The TEER operation SOP for barrier function testing is indispensable

The TEER operation SOP for barrier function testing is indispensable.

The TEER (Trans-Epithelial/Endothelial Electrical Resistance) experiment is a standard method for evaluating the integrity of cell monolayer barriers, the formation of tight junctions, and ion permeability. It is widely used in models such as the blood-brain barrier (BBB experiment), intestinal barrier, and respiratory epithelium. The principle of its operation is to detect the integrity of the barrier formed by cells through Ohm's law. The higher the resistance value, the more complete the tight junctions between cells and the stronger the barrier function. 

The TEER experiment operation procedure is here! 

1. Instrument Preparation:

Epithelial/Endothelial Voltage Ohmmeter: Such as EVOM2/EVOM3 (World Precision Instruments), Millicell ERS 3.0, etc. 

Electrode: 

Chopstick electrodes: Handheld type, suitable for rapid screening 

Cavity electrode (EndOhm chamber): Provides more stable and higher repeatability measurements 

Transwell chamber: Commonly available in 6.5 mm (membrane area 0.33 cm²) or 12 mm specifications, with a pore size of 0.4 μm (the size needs to be selected based on the type of cells) 

Sterile forceps 

II. Reagent Preparation

Complete medium (prepared according to the type of cells) 

PBS without Ca²⁺/Mg²⁺ (used for electrode cleaning) 

Collagen/Matrix Gel/Cell Coating Solution (for adherent cell lines and primary cells that are not well attached) 

III. Initial Cell Culture Setup

1. The density of cell culture plates varies. Cells that grow slowly and those with unstable cell attachment on the plate require an increase in plate density. The normal cell inoculation density is approximately 1*10^5 cells/ml. 

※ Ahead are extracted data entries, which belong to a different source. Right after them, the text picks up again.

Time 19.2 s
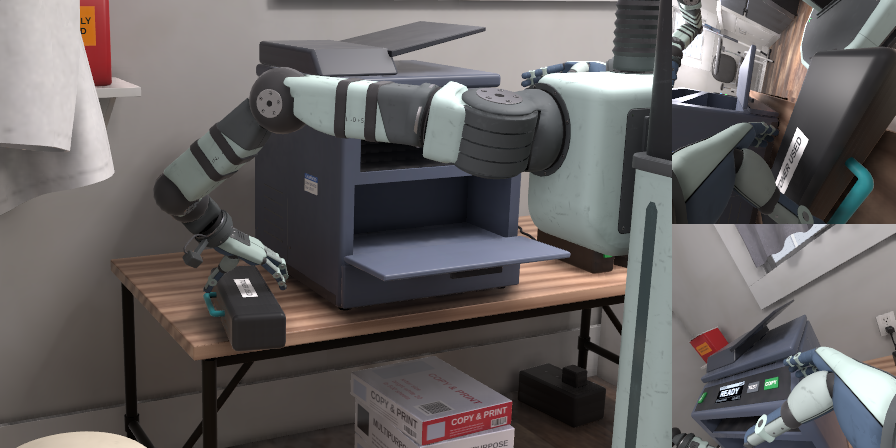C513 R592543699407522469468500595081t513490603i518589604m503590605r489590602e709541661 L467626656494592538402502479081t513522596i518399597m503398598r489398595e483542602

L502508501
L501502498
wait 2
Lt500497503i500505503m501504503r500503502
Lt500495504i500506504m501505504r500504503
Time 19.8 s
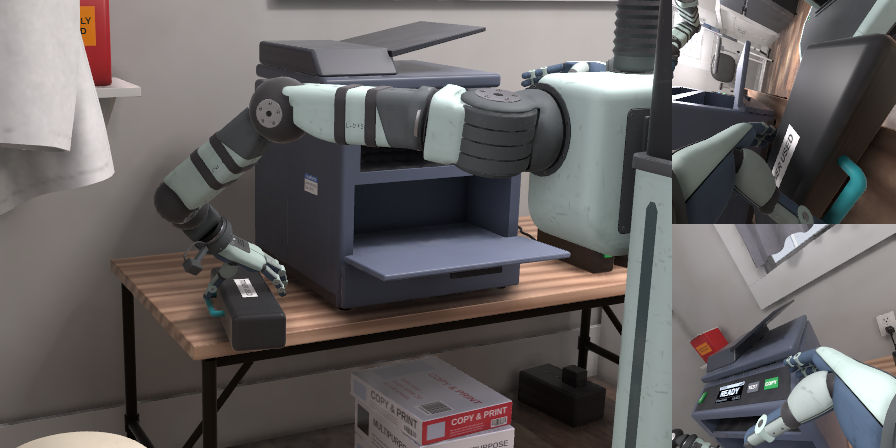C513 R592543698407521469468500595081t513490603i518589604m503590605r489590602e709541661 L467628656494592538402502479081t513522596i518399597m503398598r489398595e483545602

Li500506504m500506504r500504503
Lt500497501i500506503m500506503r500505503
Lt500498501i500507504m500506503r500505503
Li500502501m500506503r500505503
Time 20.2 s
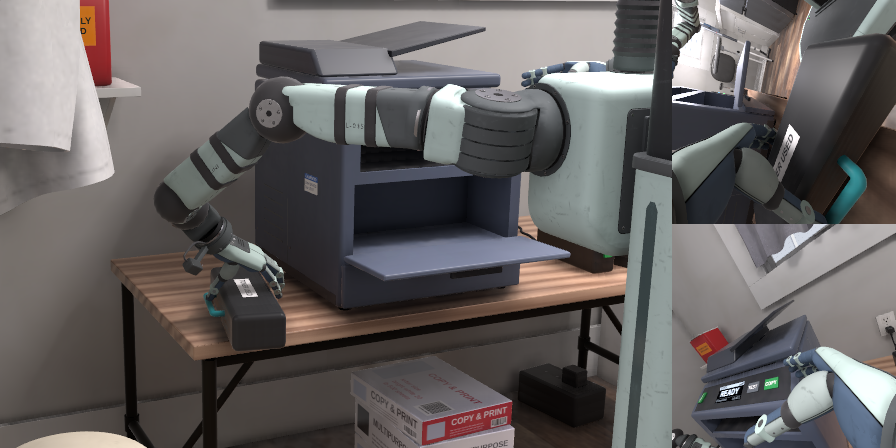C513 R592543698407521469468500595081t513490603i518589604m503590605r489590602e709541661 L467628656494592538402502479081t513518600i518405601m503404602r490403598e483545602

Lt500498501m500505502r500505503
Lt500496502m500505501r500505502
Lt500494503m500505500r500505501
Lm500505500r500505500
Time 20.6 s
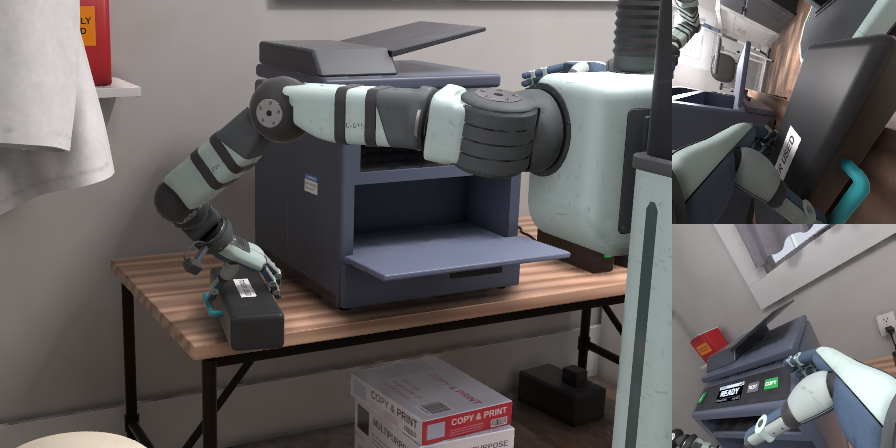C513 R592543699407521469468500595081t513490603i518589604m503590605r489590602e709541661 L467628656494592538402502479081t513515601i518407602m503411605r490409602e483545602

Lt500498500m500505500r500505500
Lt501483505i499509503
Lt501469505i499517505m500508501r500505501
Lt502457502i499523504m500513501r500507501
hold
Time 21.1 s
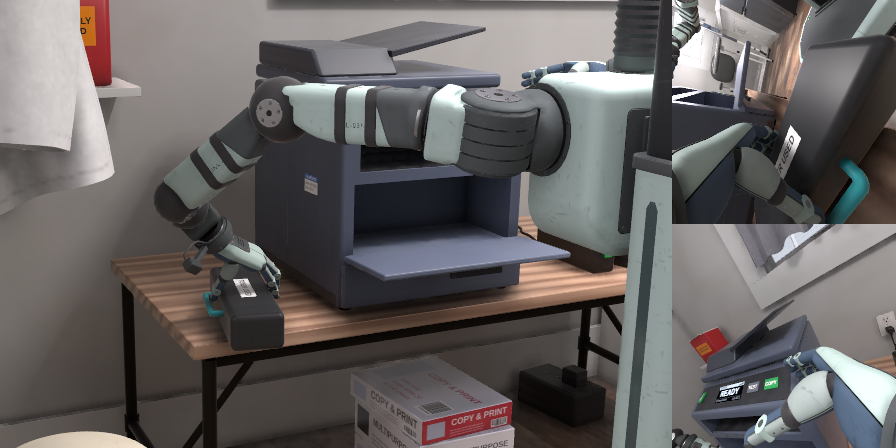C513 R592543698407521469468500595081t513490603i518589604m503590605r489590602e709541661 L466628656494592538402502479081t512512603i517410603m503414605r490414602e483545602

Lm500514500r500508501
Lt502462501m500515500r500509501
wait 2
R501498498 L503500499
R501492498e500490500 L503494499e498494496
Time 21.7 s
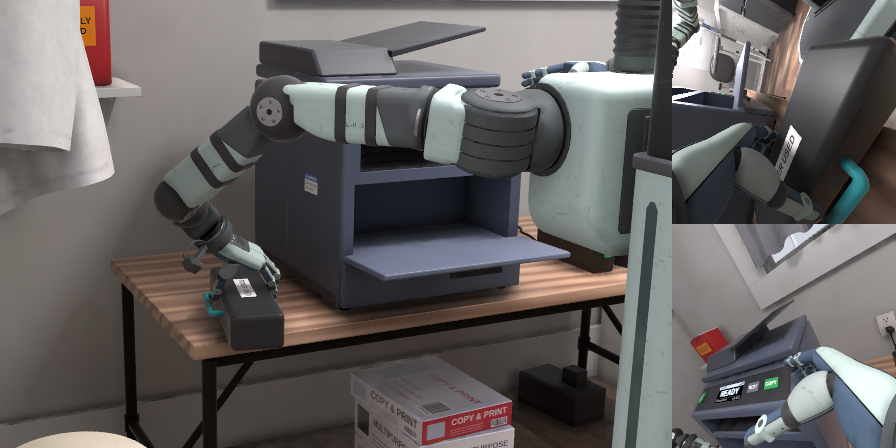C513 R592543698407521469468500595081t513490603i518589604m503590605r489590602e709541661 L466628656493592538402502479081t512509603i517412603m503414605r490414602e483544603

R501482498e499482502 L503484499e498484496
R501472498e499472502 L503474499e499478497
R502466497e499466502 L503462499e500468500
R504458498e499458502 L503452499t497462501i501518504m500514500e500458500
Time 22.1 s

2. In the lower chamber, add 1–1.5 mL of cell-free complete medium first, then take 1 ml of cell suspension and inoculate it into the upper chamber of the Transwell chamber; place it in a 37°C, 5% CO₂ incubator for cultivation. 

3. Once the cells form tight junctions, measure the resistance index once every day until it reaches a plateau. 

Measurement steps: 

Transfer the Transwell chamber using sterile forceps into the EndOhm chamber. 

· Ensure that the liquid volumes in the upper and lower chambers are consistent, eliminating errors caused by the height difference of the liquid surface. 

Measure the resistance value according to the instrument manual. 

IV. Calculating TEER value (unit area resistance)

Since resistance is inversely proportional to the membrane area, the tissue resistance needs to be multiplied by the effective membrane area to standardize it as Ω·cm²: TEER = (Rtotal - Rblank) × A 

Among them:

A = Effective area of Transwell membrane (cm²) 

For example: 6.5 mm Corning Transwell: A = 0.33 cm² 

12 mm Transwell: A = 1.12 cm² 

V. Time of Formation of Partial Cell Barriers 

Primary cells (such as primary brain microvascular endothelial cells): The barrier formation is more complete, but the culture period is longer (10–14 days or longer). If co-cultured with pericytes, a complete barrier can generally be formed within 5-10 days. 

Immortalized cell lines (such as bEnd.3, hCMEC/D3): Rapidly proliferating, usually a detectable barrier can be formed within 5-7 days. 

iPSC differentiated cells: The process of maturation takes 10 to 21 days. 

Caco-2: ≥ 300–500 Ω·cm² (usually requires more than 20 days of cultivation) 

Respiratory epithelium: >500 Ω·cm², maintained for at least 12-15 days 

Six. Pay attention to details and achieve success once: 

The temperature needs to be controlled precisely: for every 1°C change in temperature, the resistance value can vary by approximately 2–3%. It is recommended that all samples be measured at the same temperature or undergo temperature correction. 

The volume of the liquid should be uniform: During each measurement, the volumes of the liquid in the upper and lower chambers must be strictly the same. Any difference in the liquid level height will lead to systematic errors. 

The electrode positions should be properly positioned: The long electrode must reach the bottom of the culture plate; the short electrode is in the upper chamber. The electrodes must not touch the surface of the membrane to avoid puncturing the cell layer. 

The timing of measurement should be chosen correctly: Avoid measuring immediately after the fluid exchange. It is recommended to wait for 30 minutes to 1 hour to allow the cell state to stabilize. 

The cell confluence should be uniform: During the inoculation process, ensure that the cells are evenly distributed; if the growth is uneven, it will result in a lower and unstable TEER value. When transferring the culture plates, avoid shaking. 

Electrode maintenance should be done promptly: Before and after measurement, rinse the electrode with PBS to prevent salt crystals from blocking it. Regularly disinfect it with ethanol. 

The report should follow the MIRTA guidelines: When publishing, it is necessary to report the equipment model, electrode type, calibration method, membrane area, culture medium composition, and measurement temperature, etc.